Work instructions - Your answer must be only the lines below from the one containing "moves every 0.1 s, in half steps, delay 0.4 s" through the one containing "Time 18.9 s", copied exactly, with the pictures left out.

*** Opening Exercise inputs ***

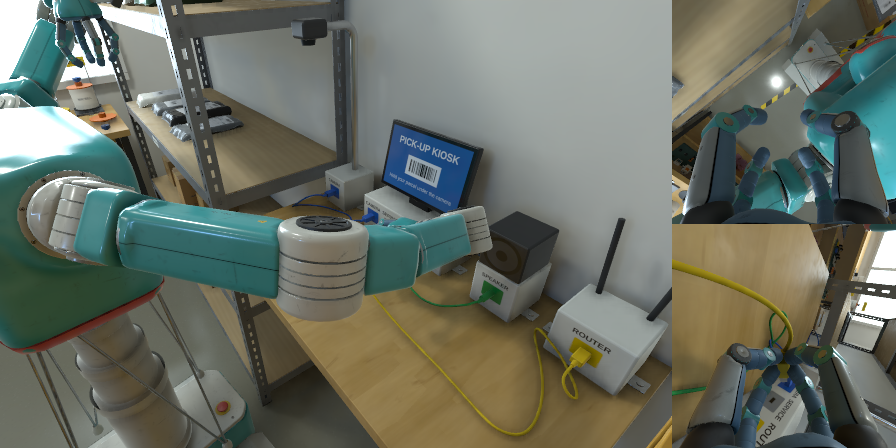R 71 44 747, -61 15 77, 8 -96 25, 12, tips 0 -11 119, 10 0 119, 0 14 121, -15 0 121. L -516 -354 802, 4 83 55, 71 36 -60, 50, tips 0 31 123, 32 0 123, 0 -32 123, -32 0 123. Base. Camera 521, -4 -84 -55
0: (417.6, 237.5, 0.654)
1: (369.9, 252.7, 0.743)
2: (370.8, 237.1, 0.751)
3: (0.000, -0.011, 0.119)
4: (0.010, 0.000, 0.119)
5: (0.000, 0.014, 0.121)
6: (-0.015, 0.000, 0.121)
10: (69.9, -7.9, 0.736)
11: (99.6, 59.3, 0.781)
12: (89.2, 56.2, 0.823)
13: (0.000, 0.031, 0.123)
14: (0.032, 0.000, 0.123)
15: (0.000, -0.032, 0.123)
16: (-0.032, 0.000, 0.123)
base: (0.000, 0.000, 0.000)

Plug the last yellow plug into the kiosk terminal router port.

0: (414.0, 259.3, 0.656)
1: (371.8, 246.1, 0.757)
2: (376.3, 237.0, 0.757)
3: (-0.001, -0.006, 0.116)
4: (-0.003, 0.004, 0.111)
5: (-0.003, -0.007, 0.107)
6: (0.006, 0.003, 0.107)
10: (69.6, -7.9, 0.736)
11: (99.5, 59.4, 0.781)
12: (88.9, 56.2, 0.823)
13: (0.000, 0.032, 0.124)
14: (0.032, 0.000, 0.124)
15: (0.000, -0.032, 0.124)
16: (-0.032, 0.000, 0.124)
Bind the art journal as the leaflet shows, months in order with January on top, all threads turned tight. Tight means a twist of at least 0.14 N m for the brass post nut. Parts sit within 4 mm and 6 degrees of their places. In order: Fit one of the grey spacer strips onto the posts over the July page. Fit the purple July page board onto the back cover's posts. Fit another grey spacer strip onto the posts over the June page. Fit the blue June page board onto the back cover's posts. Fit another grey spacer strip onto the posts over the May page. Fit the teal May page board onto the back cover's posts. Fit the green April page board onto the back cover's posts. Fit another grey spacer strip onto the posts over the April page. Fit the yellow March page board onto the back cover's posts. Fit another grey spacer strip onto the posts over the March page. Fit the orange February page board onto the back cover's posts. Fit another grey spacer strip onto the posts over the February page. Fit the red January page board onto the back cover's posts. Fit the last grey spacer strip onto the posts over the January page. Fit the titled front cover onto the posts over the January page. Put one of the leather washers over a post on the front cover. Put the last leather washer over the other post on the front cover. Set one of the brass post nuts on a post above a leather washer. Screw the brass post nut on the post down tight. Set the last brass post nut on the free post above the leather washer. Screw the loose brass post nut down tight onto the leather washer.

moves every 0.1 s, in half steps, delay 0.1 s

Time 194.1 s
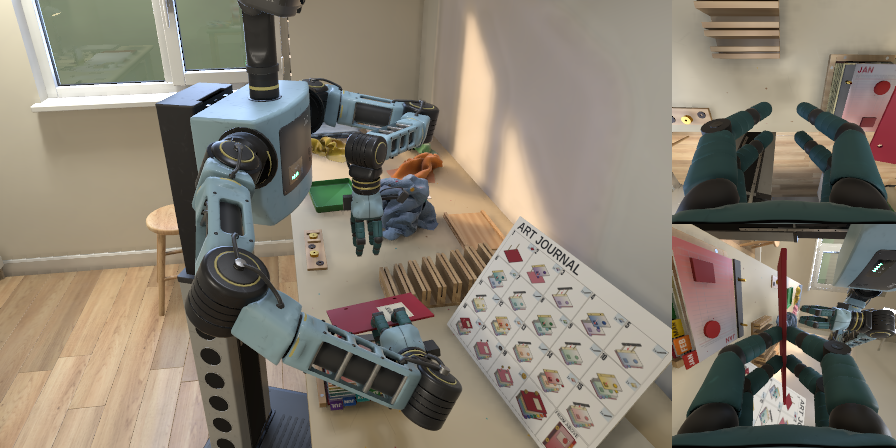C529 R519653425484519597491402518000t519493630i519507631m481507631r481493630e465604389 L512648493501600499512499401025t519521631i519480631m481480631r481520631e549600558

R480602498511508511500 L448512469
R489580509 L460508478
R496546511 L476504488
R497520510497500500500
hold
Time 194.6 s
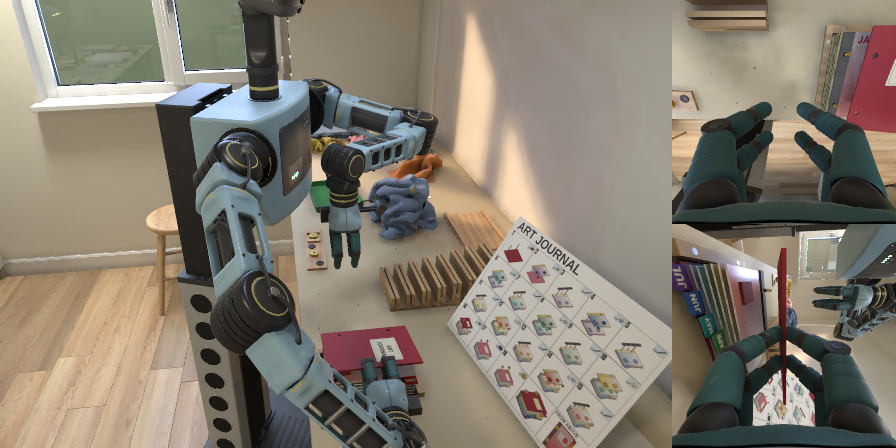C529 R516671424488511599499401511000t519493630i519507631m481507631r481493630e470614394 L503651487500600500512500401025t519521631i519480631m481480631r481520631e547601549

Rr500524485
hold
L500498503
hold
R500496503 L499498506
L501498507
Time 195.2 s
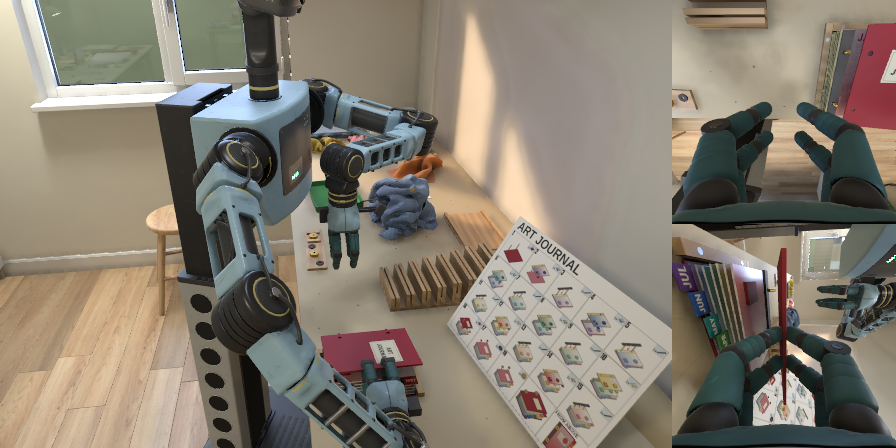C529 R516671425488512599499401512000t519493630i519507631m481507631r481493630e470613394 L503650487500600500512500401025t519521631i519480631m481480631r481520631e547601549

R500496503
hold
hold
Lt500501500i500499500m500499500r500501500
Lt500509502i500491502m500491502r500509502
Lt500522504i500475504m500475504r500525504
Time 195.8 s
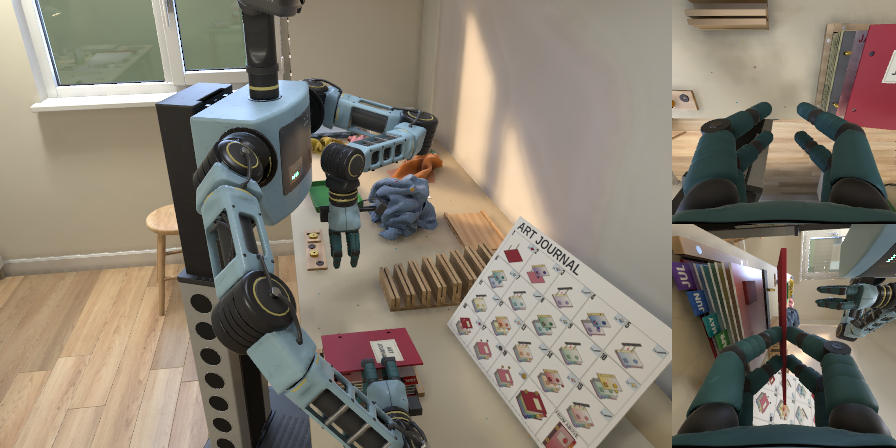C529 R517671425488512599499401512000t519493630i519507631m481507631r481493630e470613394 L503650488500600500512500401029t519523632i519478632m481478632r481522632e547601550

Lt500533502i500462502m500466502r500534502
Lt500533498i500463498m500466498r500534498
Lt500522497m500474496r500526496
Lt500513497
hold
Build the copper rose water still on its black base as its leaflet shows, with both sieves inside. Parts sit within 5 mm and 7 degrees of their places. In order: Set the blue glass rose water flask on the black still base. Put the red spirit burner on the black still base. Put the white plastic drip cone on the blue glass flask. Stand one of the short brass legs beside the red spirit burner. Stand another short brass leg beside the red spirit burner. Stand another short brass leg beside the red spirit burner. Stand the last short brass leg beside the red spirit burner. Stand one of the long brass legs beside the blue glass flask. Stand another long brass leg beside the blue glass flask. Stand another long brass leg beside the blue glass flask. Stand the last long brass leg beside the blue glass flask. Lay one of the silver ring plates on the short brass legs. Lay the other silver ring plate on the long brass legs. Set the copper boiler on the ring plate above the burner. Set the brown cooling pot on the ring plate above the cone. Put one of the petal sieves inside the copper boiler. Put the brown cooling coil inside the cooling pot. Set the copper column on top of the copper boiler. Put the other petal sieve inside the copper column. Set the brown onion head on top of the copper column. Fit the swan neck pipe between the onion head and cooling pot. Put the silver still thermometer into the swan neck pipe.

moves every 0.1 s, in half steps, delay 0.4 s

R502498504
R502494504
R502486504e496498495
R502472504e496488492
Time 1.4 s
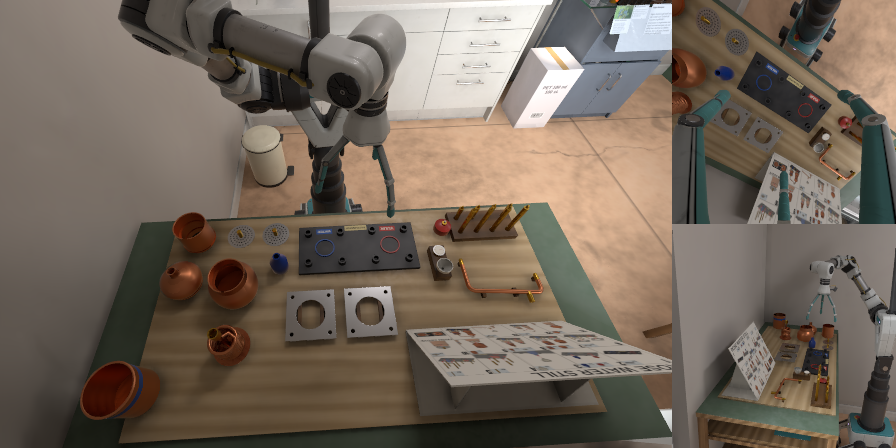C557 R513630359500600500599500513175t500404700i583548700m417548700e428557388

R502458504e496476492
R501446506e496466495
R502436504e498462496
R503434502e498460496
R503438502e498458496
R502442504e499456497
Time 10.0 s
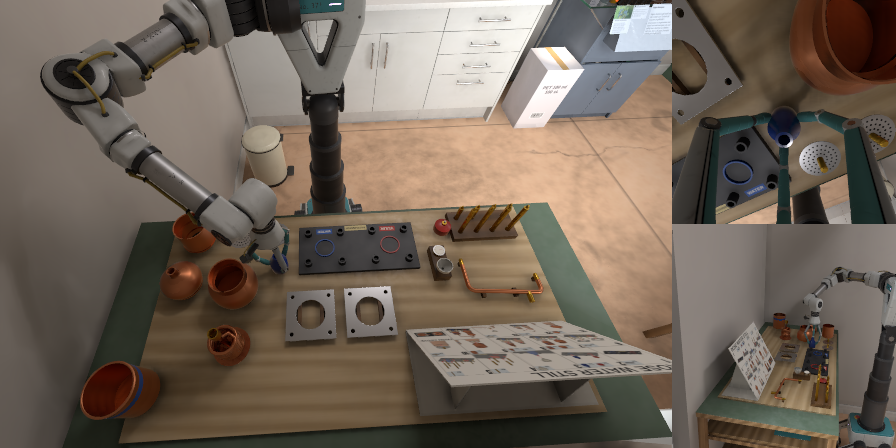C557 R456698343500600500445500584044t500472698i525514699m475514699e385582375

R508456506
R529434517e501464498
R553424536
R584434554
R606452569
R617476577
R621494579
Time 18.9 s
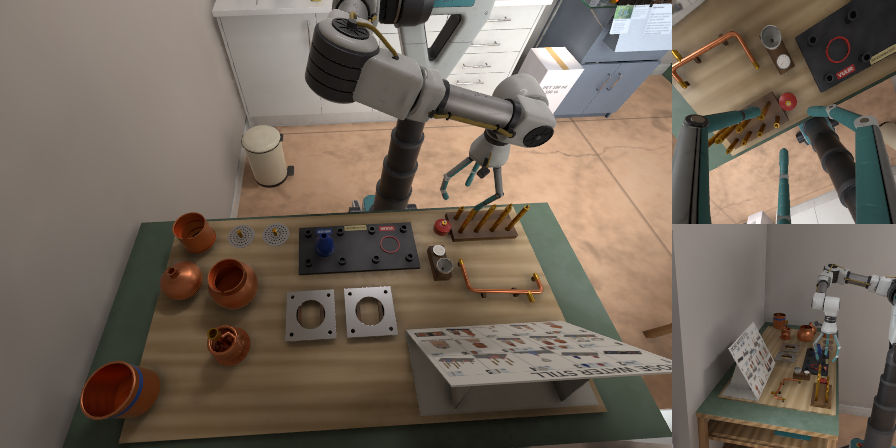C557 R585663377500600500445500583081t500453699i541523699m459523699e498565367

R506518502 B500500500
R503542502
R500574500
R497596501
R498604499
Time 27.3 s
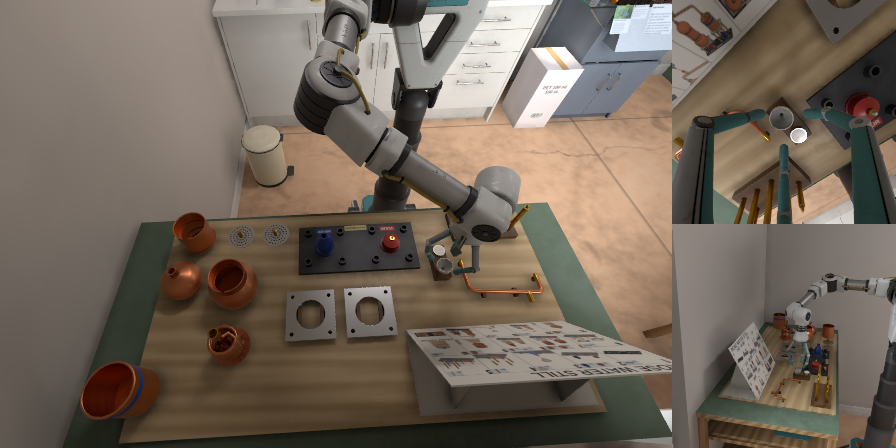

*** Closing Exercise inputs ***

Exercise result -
moves every 0.1 s, in half steps, delay 0.4 s

R502498504
R502494504
R502486504e496498495
R502472504e496488492
Time 1.4 s
C557 R513630359500600500599500513175t500404700i583548700m417548700e428557388

R502458504e496476492
R501446506e496466495
R502436504e498462496
R503434502e498460496
R503438502e498458496
R502442504e499456497
Time 10.0 s
C557 R456698343500600500445500584044t500472698i525514699m475514699e385582375

R508456506
R529434517e501464498
R553424536
R584434554
R606452569
R617476577
R621494579
Time 18.9 s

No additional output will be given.